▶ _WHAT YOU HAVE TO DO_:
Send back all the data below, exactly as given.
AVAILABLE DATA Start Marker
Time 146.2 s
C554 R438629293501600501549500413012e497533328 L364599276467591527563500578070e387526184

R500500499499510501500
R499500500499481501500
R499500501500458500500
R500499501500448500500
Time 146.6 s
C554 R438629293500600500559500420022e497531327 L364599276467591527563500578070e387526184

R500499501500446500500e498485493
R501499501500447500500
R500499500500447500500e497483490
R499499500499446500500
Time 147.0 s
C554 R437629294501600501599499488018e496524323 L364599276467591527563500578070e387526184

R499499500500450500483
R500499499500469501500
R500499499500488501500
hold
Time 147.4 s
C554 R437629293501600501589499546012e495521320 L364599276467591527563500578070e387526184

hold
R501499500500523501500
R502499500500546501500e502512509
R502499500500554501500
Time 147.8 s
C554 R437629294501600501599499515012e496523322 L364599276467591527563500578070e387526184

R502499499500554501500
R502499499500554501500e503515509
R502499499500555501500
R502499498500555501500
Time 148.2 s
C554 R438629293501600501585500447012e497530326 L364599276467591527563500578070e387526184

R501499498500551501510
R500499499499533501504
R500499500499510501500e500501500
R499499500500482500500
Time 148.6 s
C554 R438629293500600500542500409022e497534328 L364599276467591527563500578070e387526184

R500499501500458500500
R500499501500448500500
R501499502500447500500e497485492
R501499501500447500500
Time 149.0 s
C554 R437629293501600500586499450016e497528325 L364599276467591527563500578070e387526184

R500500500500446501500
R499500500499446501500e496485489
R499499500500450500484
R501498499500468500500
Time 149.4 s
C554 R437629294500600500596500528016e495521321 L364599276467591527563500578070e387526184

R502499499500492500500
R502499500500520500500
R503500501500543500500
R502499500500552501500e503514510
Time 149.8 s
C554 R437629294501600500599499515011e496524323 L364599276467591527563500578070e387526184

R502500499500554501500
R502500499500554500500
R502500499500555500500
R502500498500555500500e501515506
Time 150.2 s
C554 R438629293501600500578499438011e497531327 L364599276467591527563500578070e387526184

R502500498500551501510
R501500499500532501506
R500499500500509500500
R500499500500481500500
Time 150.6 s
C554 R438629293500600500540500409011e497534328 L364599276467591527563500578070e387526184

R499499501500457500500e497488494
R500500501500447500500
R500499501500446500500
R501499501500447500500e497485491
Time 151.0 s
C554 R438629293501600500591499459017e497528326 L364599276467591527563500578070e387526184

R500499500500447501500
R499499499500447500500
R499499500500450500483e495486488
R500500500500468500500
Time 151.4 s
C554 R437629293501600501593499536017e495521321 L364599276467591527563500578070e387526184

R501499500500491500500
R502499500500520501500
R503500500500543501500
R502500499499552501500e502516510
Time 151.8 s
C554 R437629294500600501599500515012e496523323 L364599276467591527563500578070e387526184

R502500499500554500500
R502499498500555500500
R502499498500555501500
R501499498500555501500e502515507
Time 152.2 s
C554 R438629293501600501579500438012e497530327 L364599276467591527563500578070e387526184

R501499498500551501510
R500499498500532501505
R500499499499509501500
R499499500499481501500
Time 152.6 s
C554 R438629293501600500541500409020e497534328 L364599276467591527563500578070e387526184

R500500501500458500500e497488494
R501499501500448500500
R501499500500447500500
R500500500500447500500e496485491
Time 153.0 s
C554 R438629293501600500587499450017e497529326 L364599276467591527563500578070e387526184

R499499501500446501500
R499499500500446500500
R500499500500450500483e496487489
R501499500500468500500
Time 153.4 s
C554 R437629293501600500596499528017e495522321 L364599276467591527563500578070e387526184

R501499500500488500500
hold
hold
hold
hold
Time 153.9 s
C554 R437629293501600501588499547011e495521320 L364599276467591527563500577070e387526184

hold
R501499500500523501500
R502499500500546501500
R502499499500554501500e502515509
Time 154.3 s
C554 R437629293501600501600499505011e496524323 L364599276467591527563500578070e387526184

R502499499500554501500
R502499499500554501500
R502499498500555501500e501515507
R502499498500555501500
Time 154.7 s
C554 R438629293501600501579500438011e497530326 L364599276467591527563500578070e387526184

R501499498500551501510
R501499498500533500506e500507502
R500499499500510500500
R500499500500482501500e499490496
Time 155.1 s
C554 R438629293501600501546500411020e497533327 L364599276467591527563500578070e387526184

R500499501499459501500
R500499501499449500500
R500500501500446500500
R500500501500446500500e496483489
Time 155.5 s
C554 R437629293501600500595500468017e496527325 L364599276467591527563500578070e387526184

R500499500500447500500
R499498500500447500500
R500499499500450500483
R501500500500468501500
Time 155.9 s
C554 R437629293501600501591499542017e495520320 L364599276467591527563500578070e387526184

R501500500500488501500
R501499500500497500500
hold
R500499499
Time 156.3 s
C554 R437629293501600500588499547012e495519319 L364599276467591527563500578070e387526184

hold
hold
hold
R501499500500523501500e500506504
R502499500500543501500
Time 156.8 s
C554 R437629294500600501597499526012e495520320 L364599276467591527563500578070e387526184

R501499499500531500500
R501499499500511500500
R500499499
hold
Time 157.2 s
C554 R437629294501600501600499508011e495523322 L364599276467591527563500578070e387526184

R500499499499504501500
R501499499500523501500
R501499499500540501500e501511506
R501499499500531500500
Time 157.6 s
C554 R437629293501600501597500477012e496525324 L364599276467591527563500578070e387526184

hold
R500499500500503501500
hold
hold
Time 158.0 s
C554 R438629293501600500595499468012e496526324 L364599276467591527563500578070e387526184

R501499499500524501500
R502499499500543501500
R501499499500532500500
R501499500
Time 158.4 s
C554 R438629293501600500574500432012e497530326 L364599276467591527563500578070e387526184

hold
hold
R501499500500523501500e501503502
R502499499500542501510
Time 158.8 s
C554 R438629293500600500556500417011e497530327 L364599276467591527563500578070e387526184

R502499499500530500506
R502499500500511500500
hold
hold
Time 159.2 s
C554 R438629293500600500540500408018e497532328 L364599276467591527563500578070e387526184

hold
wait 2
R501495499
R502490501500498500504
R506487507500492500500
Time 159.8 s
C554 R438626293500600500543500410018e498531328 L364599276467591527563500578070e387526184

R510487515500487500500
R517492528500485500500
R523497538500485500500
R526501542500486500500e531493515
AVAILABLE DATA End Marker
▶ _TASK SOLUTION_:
Time 146.2 s
C554 R438629293501600501549500413012e497533328 L364599276467591527563500578070e387526184

R500500499499510501500
R499500500499481501500
R499500501500458500500
R500499501500448500500
Time 146.6 s
C554 R438629293500600500559500420022e497531327 L364599276467591527563500578070e387526184

R500499501500446500500e498485493
R501499501500447500500
R500499500500447500500e497483490
R499499500499446500500
Time 147.0 s
C554 R437629294501600501599499488018e496524323 L364599276467591527563500578070e387526184

R499499500500450500483
R500499499500469501500
R500499499500488501500
hold
Time 147.4 s
C554 R437629293501600501589499546012e495521320 L364599276467591527563500578070e387526184

hold
R501499500500523501500
R502499500500546501500e502512509
R502499500500554501500
Time 147.8 s
C554 R437629294501600501599499515012e496523322 L364599276467591527563500578070e387526184

R502499499500554501500
R502499499500554501500e503515509
R502499499500555501500
R502499498500555501500
Time 148.2 s
C554 R438629293501600501585500447012e497530326 L364599276467591527563500578070e387526184

R501499498500551501510
R500499499499533501504
R500499500499510501500e500501500
R499499500500482500500
Time 148.6 s
C554 R438629293500600500542500409022e497534328 L364599276467591527563500578070e387526184

R500499501500458500500
R500499501500448500500
R501499502500447500500e497485492
R501499501500447500500
Time 149.0 s
C554 R437629293501600500586499450016e497528325 L364599276467591527563500578070e387526184

R500500500500446501500
R499500500499446501500e496485489
R499499500500450500484
R501498499500468500500
Time 149.4 s
C554 R437629294500600500596500528016e495521321 L364599276467591527563500578070e387526184

R502499499500492500500
R502499500500520500500
R503500501500543500500
R502499500500552501500e503514510
Time 149.8 s
C554 R437629294501600500599499515011e496524323 L364599276467591527563500578070e387526184

R502500499500554501500
R502500499500554500500
R502500499500555500500
R502500498500555500500e501515506
Time 150.2 s
C554 R438629293501600500578499438011e497531327 L364599276467591527563500578070e387526184

R502500498500551501510
R501500499500532501506
R500499500500509500500
R500499500500481500500
Time 150.6 s
C554 R438629293500600500540500409011e497534328 L364599276467591527563500578070e387526184

R499499501500457500500e497488494
R500500501500447500500
R500499501500446500500
R501499501500447500500e497485491
Time 151.0 s
C554 R438629293501600500591499459017e497528326 L364599276467591527563500578070e387526184

R500499500500447501500
R499499499500447500500
R499499500500450500483e495486488
R500500500500468500500
Time 151.4 s
C554 R437629293501600501593499536017e495521321 L364599276467591527563500578070e387526184

R501499500500491500500
R502499500500520501500
R503500500500543501500
R502500499499552501500e502516510
Time 151.8 s
C554 R437629294500600501599500515012e496523323 L364599276467591527563500578070e387526184

R502500499500554500500
R502499498500555500500
R502499498500555501500
R501499498500555501500e502515507
Time 152.2 s
C554 R438629293501600501579500438012e497530327 L364599276467591527563500578070e387526184

R501499498500551501510
R500499498500532501505
R500499499499509501500
R499499500499481501500
Time 152.6 s
C554 R438629293501600500541500409020e497534328 L364599276467591527563500578070e387526184

R500500501500458500500e497488494
R501499501500448500500
R501499500500447500500
R500500500500447500500e496485491
Time 153.0 s
C554 R438629293501600500587499450017e497529326 L364599276467591527563500578070e387526184

R499499501500446501500
R499499500500446500500
R500499500500450500483e496487489
R501499500500468500500
Time 153.4 s
C554 R437629293501600500596499528017e495522321 L364599276467591527563500578070e387526184

R501499500500488500500
hold
hold
hold
hold
Time 153.9 s
C554 R437629293501600501588499547011e495521320 L364599276467591527563500577070e387526184

hold
R501499500500523501500
R502499500500546501500
R502499499500554501500e502515509
Time 154.3 s
C554 R437629293501600501600499505011e496524323 L364599276467591527563500578070e387526184

R502499499500554501500
R502499499500554501500
R502499498500555501500e501515507
R502499498500555501500
Time 154.7 s
C554 R438629293501600501579500438011e497530326 L364599276467591527563500578070e387526184

R501499498500551501510
R501499498500533500506e500507502
R500499499500510500500
R500499500500482501500e499490496
Time 155.1 s
C554 R438629293501600501546500411020e497533327 L364599276467591527563500578070e387526184

R500499501499459501500
R500499501499449500500
R500500501500446500500
R500500501500446500500e496483489
Time 155.5 s
C554 R437629293501600500595500468017e496527325 L364599276467591527563500578070e387526184

R500499500500447500500
R499498500500447500500
R500499499500450500483
R501500500500468501500
Time 155.9 s
C554 R437629293501600501591499542017e495520320 L364599276467591527563500578070e387526184

R501500500500488501500
R501499500500497500500
hold
R500499499
Time 156.3 s
C554 R437629293501600500588499547012e495519319 L364599276467591527563500578070e387526184

hold
hold
hold
R501499500500523501500e500506504
R502499500500543501500
Time 156.8 s
C554 R437629294500600501597499526012e495520320 L364599276467591527563500578070e387526184

R501499499500531500500
R501499499500511500500
R500499499
hold
Time 157.2 s
C554 R437629294501600501600499508011e495523322 L364599276467591527563500578070e387526184

R500499499499504501500
R501499499500523501500
R501499499500540501500e501511506
R501499499500531500500
Time 157.6 s
C554 R437629293501600501597500477012e496525324 L364599276467591527563500578070e387526184

hold
R500499500500503501500
hold
hold
Time 158.0 s
C554 R438629293501600500595499468012e496526324 L364599276467591527563500578070e387526184

R501499499500524501500
R502499499500543501500
R501499499500532500500
R501499500
Time 158.4 s
C554 R438629293501600500574500432012e497530326 L364599276467591527563500578070e387526184

hold
hold
R501499500500523501500e501503502
R502499499500542501510
Time 158.8 s
C554 R438629293500600500556500417011e497530327 L364599276467591527563500578070e387526184

R502499499500530500506
R502499500500511500500
hold
hold
Time 159.2 s
C554 R438629293500600500540500408018e497532328 L364599276467591527563500578070e387526184

hold
wait 2
R501495499
R502490501500498500504
R506487507500492500500
Time 159.8 s
C554 R438626293500600500543500410018e498531328 L364599276467591527563500578070e387526184

R510487515500487500500
R517492528500485500500
R523497538500485500500
R526501542500486500500e531493515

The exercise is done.